Compounds 9 (Shigeharu et al. 2006), 13 (Agoramoorthy et al. 2007), 26 (Yadav et al. 2014) and 21 (Benslimane et al. 1988) being antimicrobial agents may be the potential contributors of fraction KA-C. Similarly 13 and 18 (Agoramoorthy et al. 2007), 21 (Benslimane et al. 1988), 26 (Yadav et al. 2014), 41 (Agoramoorthy et al. 2007) and 42 (Zheng et al. 2012), reported as antimicrobial agents may be responsible for the significant antimicrobial potential of fraction KM-C.

The most active antibacterial fractions (KA-C and KM-C), exhibited little or no antioxidant activity while fractions exhibiting significant antioxidant activity; KA-A, KA-M, KM and KM-A did not exhibit antibacterial activity. Fractions exhibiting good antioxidant activity KEA-PE, KM-PE, KM-M, showed variable activity against Gram-positive and Gram-negative bacteria tested and fractions exhibiting good antibacterial activity (KA-PE and KM-EA) showed little or no antioxidant activity at all (Table 1–3).

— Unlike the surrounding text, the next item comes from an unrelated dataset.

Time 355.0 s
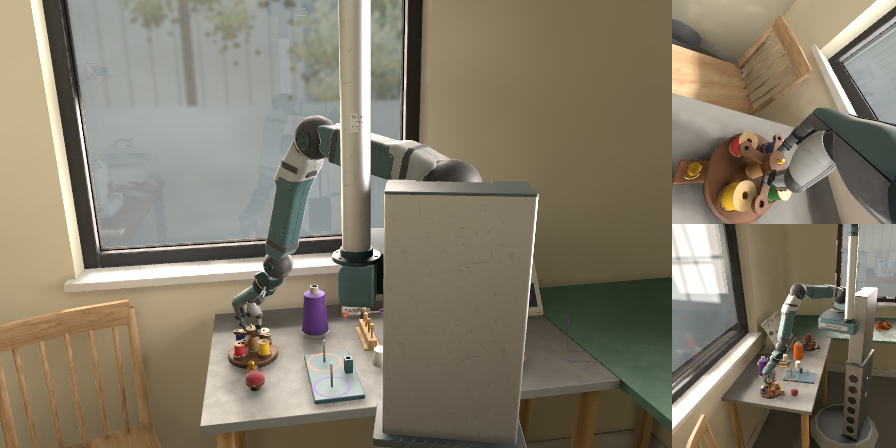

Polar fractions (KA-PE, KA-C, KA-A, KM, KM-PE, KM-C, KM-A and KM-M) having varying classes of natural products with different polar functionalities were found to be more active, which is in accordance with various earlier reports. However, reports where chloroform extract was proved to be more active than methanol extract are also available. Further studies on identification and characterization of natural constituents from the bioactive fractions are in progress. These may lead to unveil templates for bioactive lead compounds.

Disclosure statement

The authors report no conflicts of interest. The authors alone are responsible for the content and writing of this article.